USD/JPY snaps its two-day losing streak on the weaker US Dollar (USD), trading higher around 146.70 during the European session on Friday. The psychological level at 147.00 appears to be the immediate resistance.

A breakthrough above this resistance level could reinforce the pair’s strength to reach the nine-day Exponential Moving Average (EMA) at 147.12. In case the USD/JPY pair surpasses the nine-day EMA, it could attempt to approach the psychological resistance zone around the level of 148.00 followed by the weekly high at 148.33.

The technical analysis of the 14-day Relative Strength Index (RSI) for USD/JPY suggests a bullish momentum as it is positioned above the 50 level.
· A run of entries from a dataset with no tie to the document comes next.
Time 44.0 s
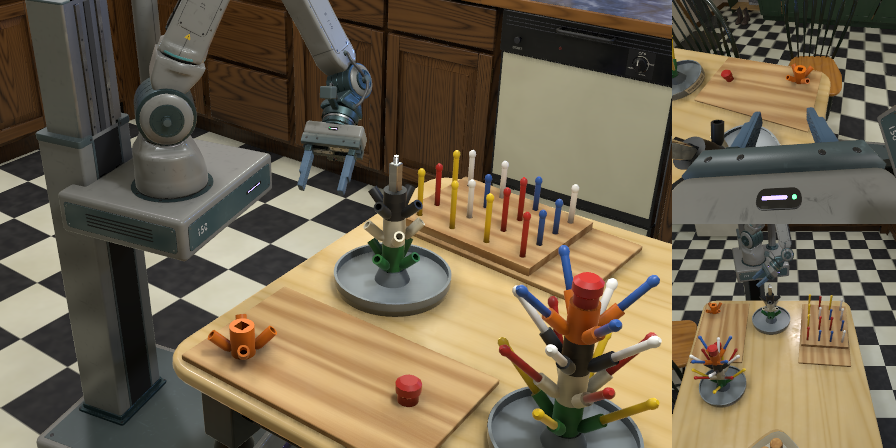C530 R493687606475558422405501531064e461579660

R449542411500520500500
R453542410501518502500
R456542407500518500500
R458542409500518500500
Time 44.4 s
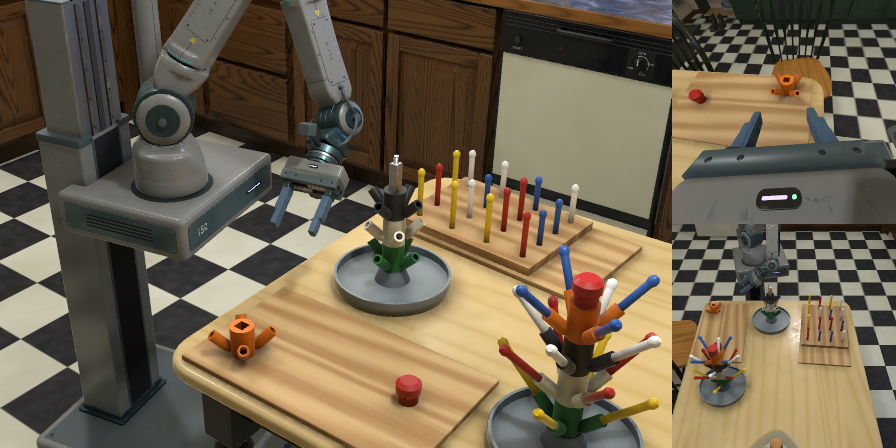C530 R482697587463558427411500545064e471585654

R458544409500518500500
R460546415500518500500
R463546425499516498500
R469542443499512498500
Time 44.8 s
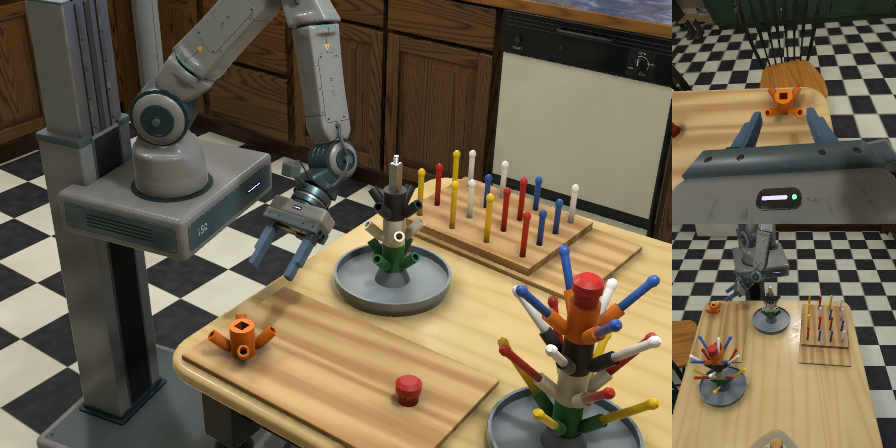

However, the lagging indicator of the Moving Average Convergence Divergence (MACD) signals a shift in market sentiment, with the MACD line positioned above the centerline but displaying a divergence below the signal line. Traders may choose to wait for MACD confirmation for a clearer direction before making aggressive bets on the USD/JPY pair.

On the downside, the pair could encounter major support at the 146.50 level, following the psychological support at 146.00. A decisive break below this level could exert downward pressure on the USD/JPY pair, potentially reaching the 38.2% Fibonacci retracement at 145.53, aligned with the major support at 145.50.